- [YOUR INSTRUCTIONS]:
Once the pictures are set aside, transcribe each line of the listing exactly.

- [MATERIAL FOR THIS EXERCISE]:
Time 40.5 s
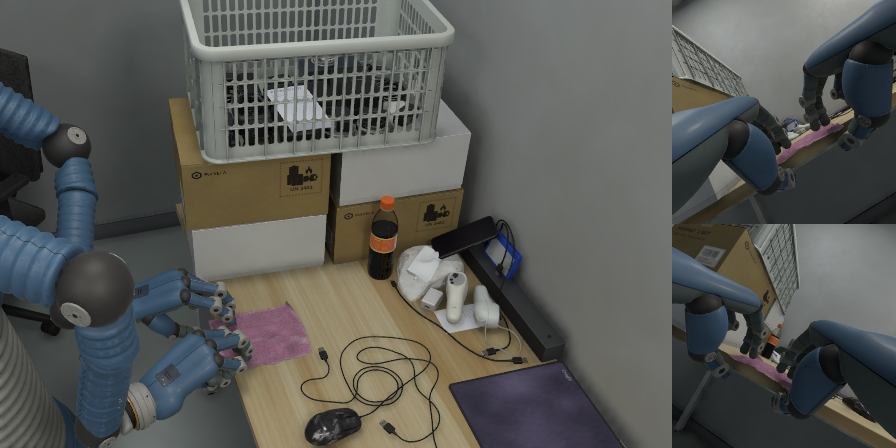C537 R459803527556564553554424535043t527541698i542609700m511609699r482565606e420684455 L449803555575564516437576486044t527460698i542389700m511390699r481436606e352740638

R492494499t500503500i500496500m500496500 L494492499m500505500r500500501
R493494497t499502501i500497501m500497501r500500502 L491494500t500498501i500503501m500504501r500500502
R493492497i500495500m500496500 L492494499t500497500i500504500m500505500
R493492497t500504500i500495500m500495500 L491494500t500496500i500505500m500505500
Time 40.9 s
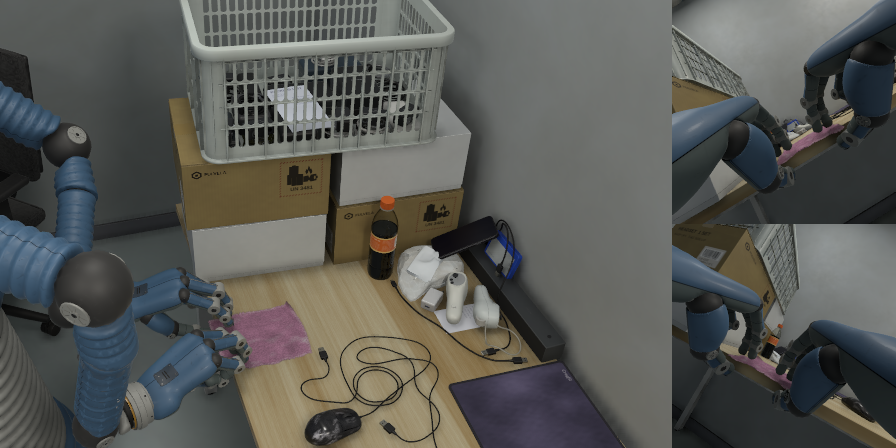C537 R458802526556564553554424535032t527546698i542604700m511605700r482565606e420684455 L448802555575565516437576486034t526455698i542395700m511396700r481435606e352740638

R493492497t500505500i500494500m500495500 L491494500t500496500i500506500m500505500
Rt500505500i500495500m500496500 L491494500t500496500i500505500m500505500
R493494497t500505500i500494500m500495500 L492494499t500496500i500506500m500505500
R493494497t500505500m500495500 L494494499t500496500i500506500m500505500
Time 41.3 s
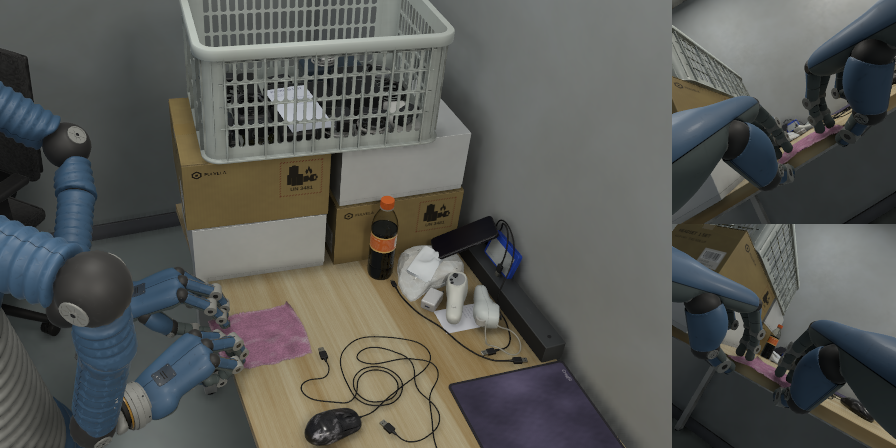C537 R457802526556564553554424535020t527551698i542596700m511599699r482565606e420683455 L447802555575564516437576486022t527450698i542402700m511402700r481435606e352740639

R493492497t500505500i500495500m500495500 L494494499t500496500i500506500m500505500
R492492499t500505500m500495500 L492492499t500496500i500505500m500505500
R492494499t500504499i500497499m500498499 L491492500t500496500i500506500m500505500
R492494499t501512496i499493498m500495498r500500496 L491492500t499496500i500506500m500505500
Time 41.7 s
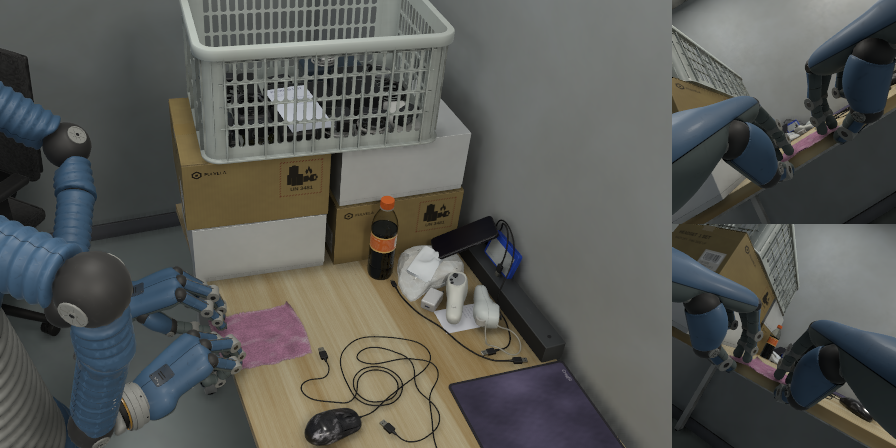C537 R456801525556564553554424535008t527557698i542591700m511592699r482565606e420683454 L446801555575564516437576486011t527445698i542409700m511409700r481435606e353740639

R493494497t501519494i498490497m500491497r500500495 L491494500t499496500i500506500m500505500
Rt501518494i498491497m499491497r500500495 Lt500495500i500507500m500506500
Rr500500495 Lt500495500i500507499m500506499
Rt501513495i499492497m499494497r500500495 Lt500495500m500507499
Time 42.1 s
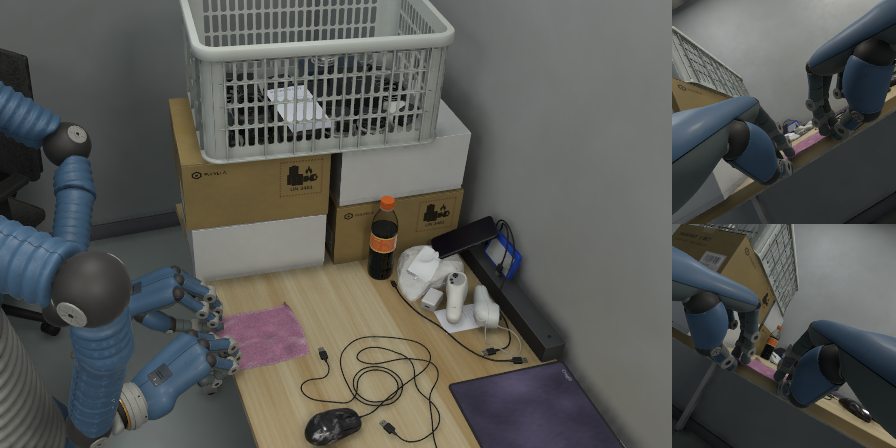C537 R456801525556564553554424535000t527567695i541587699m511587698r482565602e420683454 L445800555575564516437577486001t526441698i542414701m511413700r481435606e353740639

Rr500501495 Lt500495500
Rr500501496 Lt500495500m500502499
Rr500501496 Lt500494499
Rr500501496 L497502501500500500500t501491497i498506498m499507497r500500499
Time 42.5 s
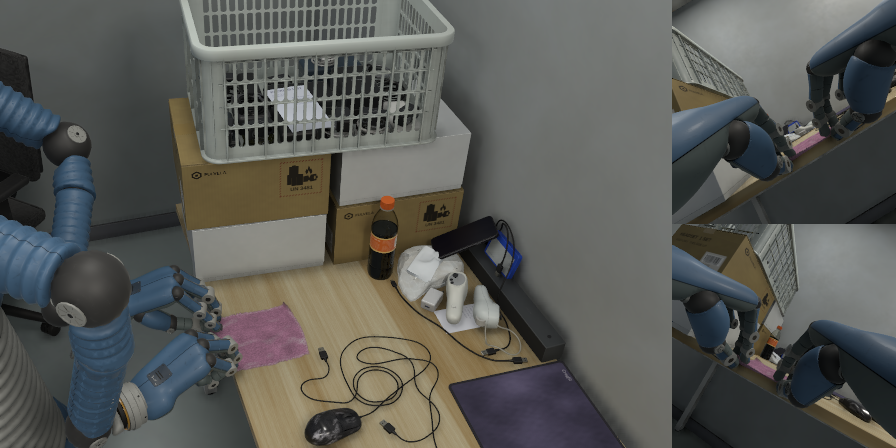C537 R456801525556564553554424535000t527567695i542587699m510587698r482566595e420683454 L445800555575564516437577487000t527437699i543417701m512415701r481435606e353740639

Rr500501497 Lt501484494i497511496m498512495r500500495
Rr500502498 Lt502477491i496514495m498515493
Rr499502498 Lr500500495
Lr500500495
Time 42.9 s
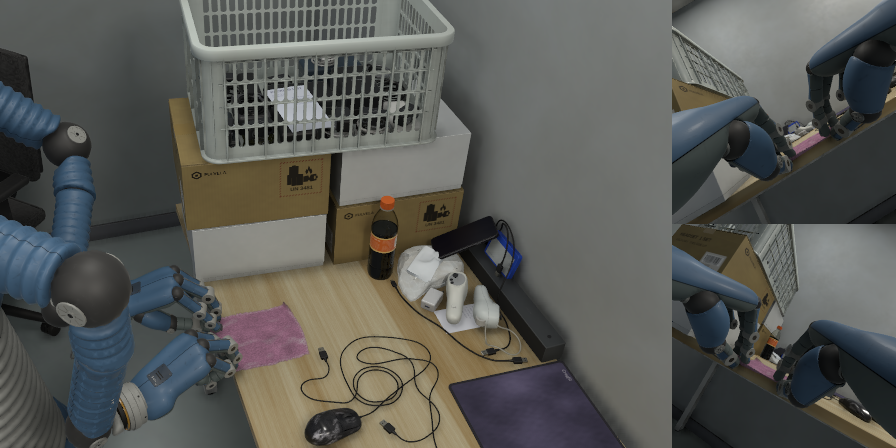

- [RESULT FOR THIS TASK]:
Time 40.5 s
C537 R459803527556564553554424535043t527541698i542609700m511609699r482565606e420684455 L449803555575564516437576486044t527460698i542389700m511390699r481436606e352740638

R492494499t500503500i500496500m500496500 L494492499m500505500r500500501
R493494497t499502501i500497501m500497501r500500502 L491494500t500498501i500503501m500504501r500500502
R493492497i500495500m500496500 L492494499t500497500i500504500m500505500
R493492497t500504500i500495500m500495500 L491494500t500496500i500505500m500505500
Time 40.9 s
C537 R458802526556564553554424535032t527546698i542604700m511605700r482565606e420684455 L448802555575565516437576486034t526455698i542395700m511396700r481435606e352740638

R493492497t500505500i500494500m500495500 L491494500t500496500i500506500m500505500
Rt500505500i500495500m500496500 L491494500t500496500i500505500m500505500
R493494497t500505500i500494500m500495500 L492494499t500496500i500506500m500505500
R493494497t500505500m500495500 L494494499t500496500i500506500m500505500
Time 41.3 s
C537 R457802526556564553554424535020t527551698i542596700m511599699r482565606e420683455 L447802555575564516437576486022t527450698i542402700m511402700r481435606e352740639

R493492497t500505500i500495500m500495500 L494494499t500496500i500506500m500505500
R492492499t500505500m500495500 L492492499t500496500i500505500m500505500
R492494499t500504499i500497499m500498499 L491492500t500496500i500506500m500505500
R492494499t501512496i499493498m500495498r500500496 L491492500t499496500i500506500m500505500
Time 41.7 s
C537 R456801525556564553554424535008t527557698i542591700m511592699r482565606e420683454 L446801555575564516437576486011t527445698i542409700m511409700r481435606e353740639

R493494497t501519494i498490497m500491497r500500495 L491494500t499496500i500506500m500505500
Rt501518494i498491497m499491497r500500495 Lt500495500i500507500m500506500
Rr500500495 Lt500495500i500507499m500506499
Rt501513495i499492497m499494497r500500495 Lt500495500m500507499
Time 42.1 s
C537 R456801525556564553554424535000t527567695i541587699m511587698r482565602e420683454 L445800555575564516437577486001t526441698i542414701m511413700r481435606e353740639

Rr500501495 Lt500495500
Rr500501496 Lt500495500m500502499
Rr500501496 Lt500494499
Rr500501496 L497502501500500500500t501491497i498506498m499507497r500500499
Time 42.5 s
C537 R456801525556564553554424535000t527567695i542587699m510587698r482566595e420683454 L445800555575564516437577487000t527437699i543417701m512415701r481435606e353740639

Rr500501497 Lt501484494i497511496m498512495r500500495
Rr500502498 Lt502477491i496514495m498515493
Rr499502498 Lr500500495
Lr500500495
Time 42.9 s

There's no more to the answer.